Nothing had changed. They were all circling the same stagnant problems, accomplishing nothing. And from the way things looked, they would keep circling the same stagnant problems forever.
Three books in, I totally agree with this assessment, and I freely admit I've been continuing to read the new volumes in the series out of sheer morbid trainwreck curiosity.

This is not to say that the book is a total retread, because while the plots and character points are being drawn out and extended and recycled (and they've even re-invented that polo/volleyball/field hockey game they used in the Alberich books), you do find out some semi-nifty background details, such as the fact that there's a CSI: Haven team out there investigating mysterious causes of death and more of what happened to magic and the knowledge of it between Vanyel's death and Selenay's reign. And there is some actual baby-steps-forward progress on the overarching mysterious assassin/saboteur plot and the characters' personal issues.

But aside from that, the protagonist's continuing use of phonetically-spelt dialect in word and thought is seriously annoying, since he's started talking and thinking and internal-monologuing more, and I just want to club him like I was actually working in a goth club. Bartending. In the dark.

Speak proper Valdemaran; I know you can because you made a point of it in one passage. I don't care if you keep up the spoken-word pretense to fool people into thinking that you're dumber and worse-educated than you actually are. But I don't want to see that many needless eliding apostrophes and quaint folksy mispellings in your stupid thoughts, dammit!

Can't recommend, especially as it looks like they're going to keep dragging out the story over even more volumes. But okay for a library read if you're curious about developments to the setting.

Mary Reed & Eric Meyer's Four for a Boy in their Istanbul (not Constantinople)-set "John the Chamberlain" historical mystery series, was quite good.

Though 4th in the series (and they all seem to have conveniently cutesily numbered-theme naming which makes it easier to read in order when the volumes are available), this appears to be chronologically the first, telling a flashback adventure which probably explains how the eunuched John rose to his position of power within the Emperor Justin/future Emperor Justinian's court.

I can never see that first emperor's name without thinking of a passage I read in Pulitzer prize-winner Justin Kaplan & Anne Bernays' quasi-academic pop-culture book, The Language of Names: What We Call Ourselves and Why It Matters, where he writes that until the recent generational surge of popularity, his given name had been an unusual, anomalous choice mainly remembered for having once been a middling-obscure Roman emperor.

With that in mind, I kind of wonder which middling-obscure Roman emperor's name will once again rise the waves of popularity to the top of the naming charts.

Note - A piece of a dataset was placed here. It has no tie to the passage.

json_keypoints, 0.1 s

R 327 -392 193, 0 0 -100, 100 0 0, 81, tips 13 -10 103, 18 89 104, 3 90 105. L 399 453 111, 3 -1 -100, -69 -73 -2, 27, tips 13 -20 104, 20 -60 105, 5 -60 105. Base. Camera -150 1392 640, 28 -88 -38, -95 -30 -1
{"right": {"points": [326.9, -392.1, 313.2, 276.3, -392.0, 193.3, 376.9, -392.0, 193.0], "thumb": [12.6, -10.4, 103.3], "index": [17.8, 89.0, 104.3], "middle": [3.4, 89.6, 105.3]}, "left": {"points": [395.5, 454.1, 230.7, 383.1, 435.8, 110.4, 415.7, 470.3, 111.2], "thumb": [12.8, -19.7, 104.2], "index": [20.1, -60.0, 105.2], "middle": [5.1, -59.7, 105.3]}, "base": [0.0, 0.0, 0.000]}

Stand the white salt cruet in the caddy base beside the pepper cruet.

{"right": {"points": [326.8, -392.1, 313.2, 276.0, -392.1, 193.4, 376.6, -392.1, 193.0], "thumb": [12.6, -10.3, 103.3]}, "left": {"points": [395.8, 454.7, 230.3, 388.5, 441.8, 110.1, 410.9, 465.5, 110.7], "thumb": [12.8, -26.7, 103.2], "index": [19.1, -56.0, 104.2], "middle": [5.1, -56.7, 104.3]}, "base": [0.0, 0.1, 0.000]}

Probably not Commodus.

Anyway, this was quite well done, with nice research, interesting and well-drawn characters, the sort of usual backstabbing intrigue one gets when getting caught up in Imperial politics, and a rather clever who-ultimately-dunnit which was quite unexpected, though all the clues had been laid in advance and were occasionally even pointed at for the Gentle Reader like me who can't figure out what's right under our noses.

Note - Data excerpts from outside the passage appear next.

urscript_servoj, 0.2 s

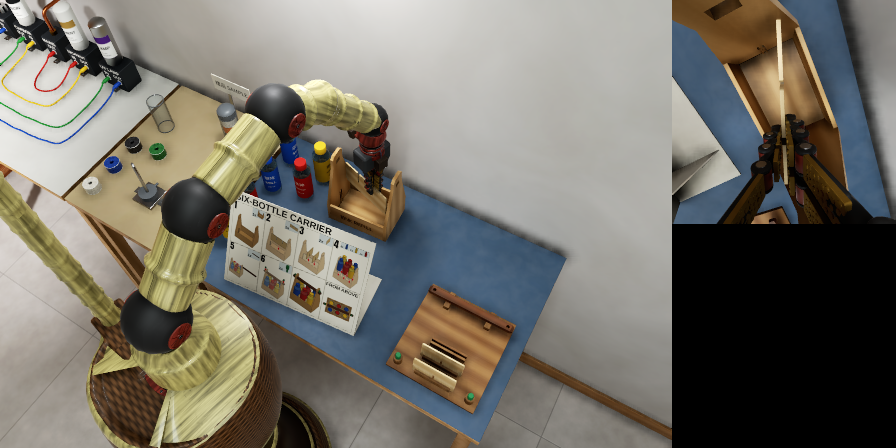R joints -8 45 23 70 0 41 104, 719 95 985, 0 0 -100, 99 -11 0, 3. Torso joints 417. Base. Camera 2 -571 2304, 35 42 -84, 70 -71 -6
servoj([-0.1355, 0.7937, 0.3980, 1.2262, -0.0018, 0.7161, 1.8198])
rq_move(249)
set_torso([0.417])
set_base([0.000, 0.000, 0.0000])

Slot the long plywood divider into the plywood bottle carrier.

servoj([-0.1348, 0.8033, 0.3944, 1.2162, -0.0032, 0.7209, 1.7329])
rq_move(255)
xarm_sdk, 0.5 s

Mind you, the portrayal of the future Empress Theodora seemed a bit one-note, but perhaps she gets more nuance in the other volumes.

Plus it had a glossary of historical terms/notes in the back, which I always like to see.

Strong recommend for historical mystery readers (also a good general read for clever whodunnits, IMHO), especially considering that it's currently a dirt-cheap 99 cents in publisher Poisoned Pen Press' DRM-free introductory sale. I've already looked up the other books in the library and will be borrowing them once I've finished some other stuff and have more free time (and non-inclement weather).

Last edited by ATDrake; 01-12-2012 at 12:33 AM. Reason: Neither honest nor entertaining. Also, typo-riddled.